On June 6, 2012, the OECD released two discussion drafts and a consultation paper on proposed revisions to its transfer pricing guidelines. The documents include discussion drafts on the transfer pricing aspects of intangibles, and on proposed revisions to the safe harbours section of the Transfer Pricing Guidelines (TPG), in addition to a consultation on certain transfer pricing timing issues. According to the OECD, the current guidance in the TPG "has a somewhat negative tone regarding transfer pricing safe harbours" which does not accurately reflect the practice of OECD member countries, a number of which have adopted transfer pricing safe harbour provisions. Also, it says, the current guidance is largely silent with regard to the possibility of a bilateral agreement establishing a safe harbour, even though some countries have favourable experience with such bilateral agreements.
In November 2012, the OECD held a summit with transfer pricing experts from governments and 100 private sector representatives to consider transfer pricing issues raised in discussion drafts on Intangibles, Safe Harbors and Timing Issues published in June. Almost 1,400 pages of comments were received by the OECD on these topics, including 132 comment letters from business representatives. The OECD Committee on Fiscal Affairs intends to release final guidance on safe harbor provisions and a revised discussion draft on intangibles in 2013.
Delegates agreed that during the coming year the Global Forum would carry out a transfer pricing risk assessment, developing a detailed "how-to" manual which will establish good practices for governments when they assess transfer pricing risk at the beginning of an audit. This culminated in the release of a new draft Handbook on Transfer Pricing Risk Assessment on April 30, 2013, which aims to set out clear and detailed steps national authorities can take to assess the transfer pricing risk presented by an individual taxpayer's operations.

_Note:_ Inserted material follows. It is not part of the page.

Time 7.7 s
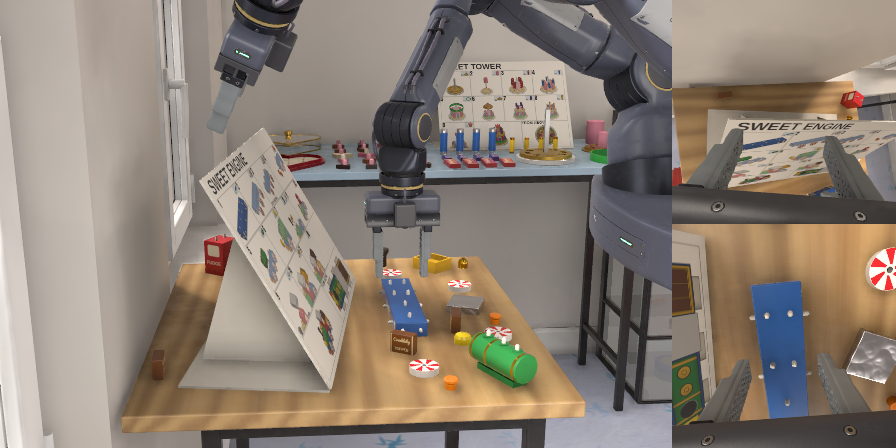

According to the OECD, it is intended to be sufficiently detailed to serve as a manual, for both developing and developed countries, that can be followed by nations when developing their own risk assessment approaches.
So, in summary, the OECD's attempts to simplify transfer pricing rules are laudable. But with tax authorities diverting more resources into this area of compliance, it doesn't look as if things are suddenly about to get any easier for groups of companies with international operations. Indeed, tax experts are advising companies themselves to increase their own resources in this area, and engage with tax authorities as much as possible in order to avoid any nasty legal surprises.